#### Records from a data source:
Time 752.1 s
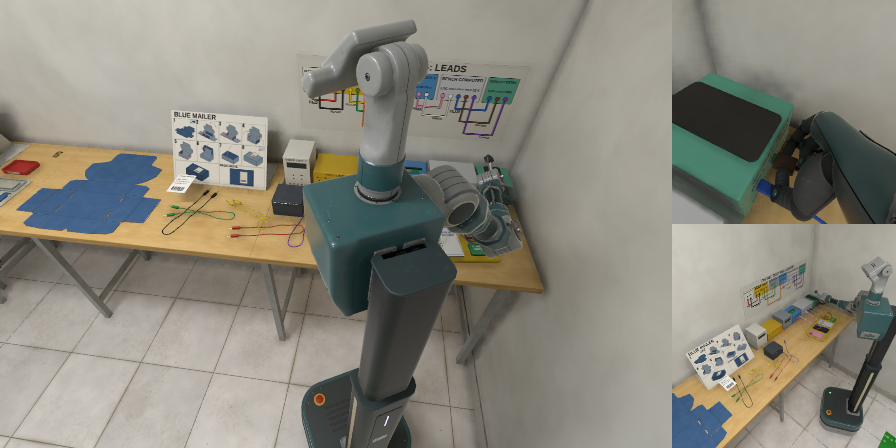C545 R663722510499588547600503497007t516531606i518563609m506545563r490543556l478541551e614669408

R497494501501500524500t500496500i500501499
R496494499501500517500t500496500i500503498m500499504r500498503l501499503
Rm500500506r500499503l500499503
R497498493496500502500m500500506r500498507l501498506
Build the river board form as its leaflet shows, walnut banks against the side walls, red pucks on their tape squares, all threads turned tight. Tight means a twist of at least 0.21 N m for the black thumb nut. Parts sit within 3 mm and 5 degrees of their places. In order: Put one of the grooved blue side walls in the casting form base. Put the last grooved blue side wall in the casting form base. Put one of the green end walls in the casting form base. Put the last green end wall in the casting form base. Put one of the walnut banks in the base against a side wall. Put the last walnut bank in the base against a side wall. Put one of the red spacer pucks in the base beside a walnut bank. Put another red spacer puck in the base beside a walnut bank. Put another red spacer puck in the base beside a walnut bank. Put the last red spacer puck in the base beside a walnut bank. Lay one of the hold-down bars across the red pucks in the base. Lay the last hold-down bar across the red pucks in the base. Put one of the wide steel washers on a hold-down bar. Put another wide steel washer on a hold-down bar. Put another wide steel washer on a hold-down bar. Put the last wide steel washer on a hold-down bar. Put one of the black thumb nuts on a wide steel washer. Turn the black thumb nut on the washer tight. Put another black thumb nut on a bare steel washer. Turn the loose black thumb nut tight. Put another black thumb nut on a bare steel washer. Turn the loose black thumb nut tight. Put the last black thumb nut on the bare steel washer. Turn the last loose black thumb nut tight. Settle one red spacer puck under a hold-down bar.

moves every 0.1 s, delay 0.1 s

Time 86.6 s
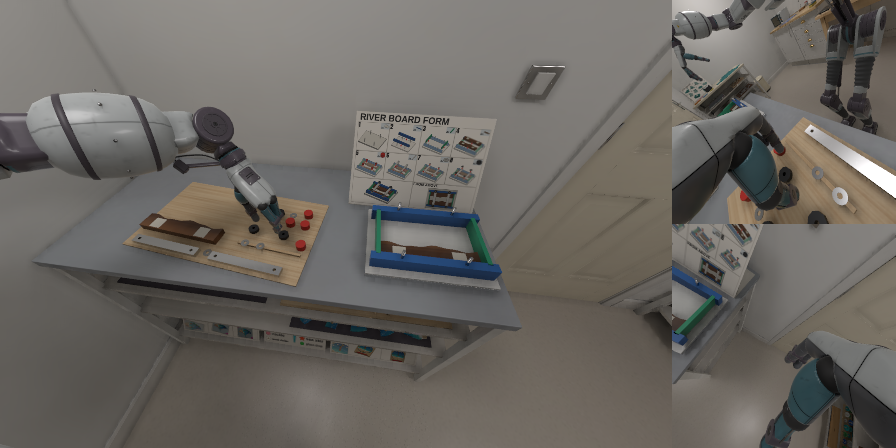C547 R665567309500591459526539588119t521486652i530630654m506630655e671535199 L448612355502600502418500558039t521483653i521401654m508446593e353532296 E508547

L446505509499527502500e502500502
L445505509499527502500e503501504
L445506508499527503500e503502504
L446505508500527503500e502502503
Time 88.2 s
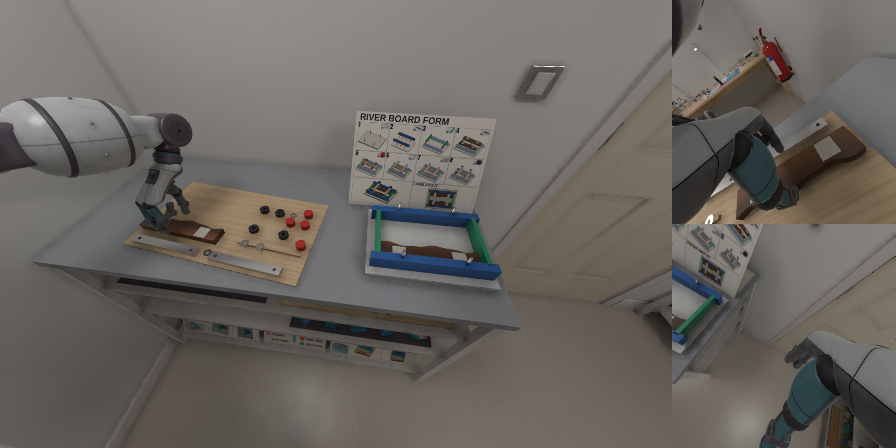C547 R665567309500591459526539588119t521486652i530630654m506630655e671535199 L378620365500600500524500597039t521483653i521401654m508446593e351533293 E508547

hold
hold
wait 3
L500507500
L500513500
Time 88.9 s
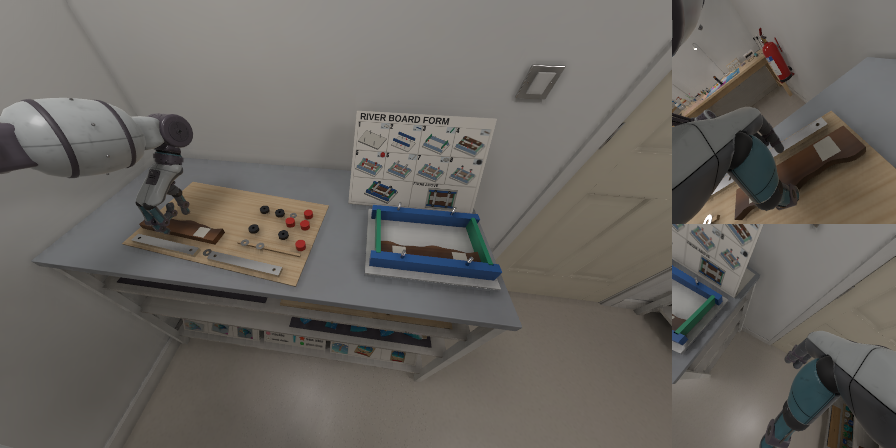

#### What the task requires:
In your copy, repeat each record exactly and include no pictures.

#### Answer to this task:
Time 752.1 s
C545 R663722510499588547600503497007t516531606i518563609m506545563r490543556l478541551e614669408

R497494501501500524500t500496500i500501499
R496494499501500517500t500496500i500503498m500499504r500498503l501499503
Rm500500506r500499503l500499503
R497498493496500502500m500500506r500498507l501498506
Build the river board form as its leaflet shows, walnut banks against the side walls, red pucks on their tape squares, all threads turned tight. Tight means a twist of at least 0.21 N m for the black thumb nut. Parts sit within 3 mm and 5 degrees of their places. In order: Put one of the grooved blue side walls in the casting form base. Put the last grooved blue side wall in the casting form base. Put one of the green end walls in the casting form base. Put the last green end wall in the casting form base. Put one of the walnut banks in the base against a side wall. Put the last walnut bank in the base against a side wall. Put one of the red spacer pucks in the base beside a walnut bank. Put another red spacer puck in the base beside a walnut bank. Put another red spacer puck in the base beside a walnut bank. Put the last red spacer puck in the base beside a walnut bank. Lay one of the hold-down bars across the red pucks in the base. Lay the last hold-down bar across the red pucks in the base. Put one of the wide steel washers on a hold-down bar. Put another wide steel washer on a hold-down bar. Put another wide steel washer on a hold-down bar. Put the last wide steel washer on a hold-down bar. Put one of the black thumb nuts on a wide steel washer. Turn the black thumb nut on the washer tight. Put another black thumb nut on a bare steel washer. Turn the loose black thumb nut tight. Put another black thumb nut on a bare steel washer. Turn the loose black thumb nut tight. Put the last black thumb nut on the bare steel washer. Turn the last loose black thumb nut tight. Settle one red spacer puck under a hold-down bar.

moves every 0.1 s, delay 0.1 s

Time 86.6 s
C547 R665567309500591459526539588119t521486652i530630654m506630655e671535199 L448612355502600502418500558039t521483653i521401654m508446593e353532296 E508547

L446505509499527502500e502500502
L445505509499527502500e503501504
L445506508499527503500e503502504
L446505508500527503500e502502503
Time 88.2 s
C547 R665567309500591459526539588119t521486652i530630654m506630655e671535199 L378620365500600500524500597039t521483653i521401654m508446593e351533293 E508547

hold
hold
wait 3
L500507500
L500513500
Time 88.9 s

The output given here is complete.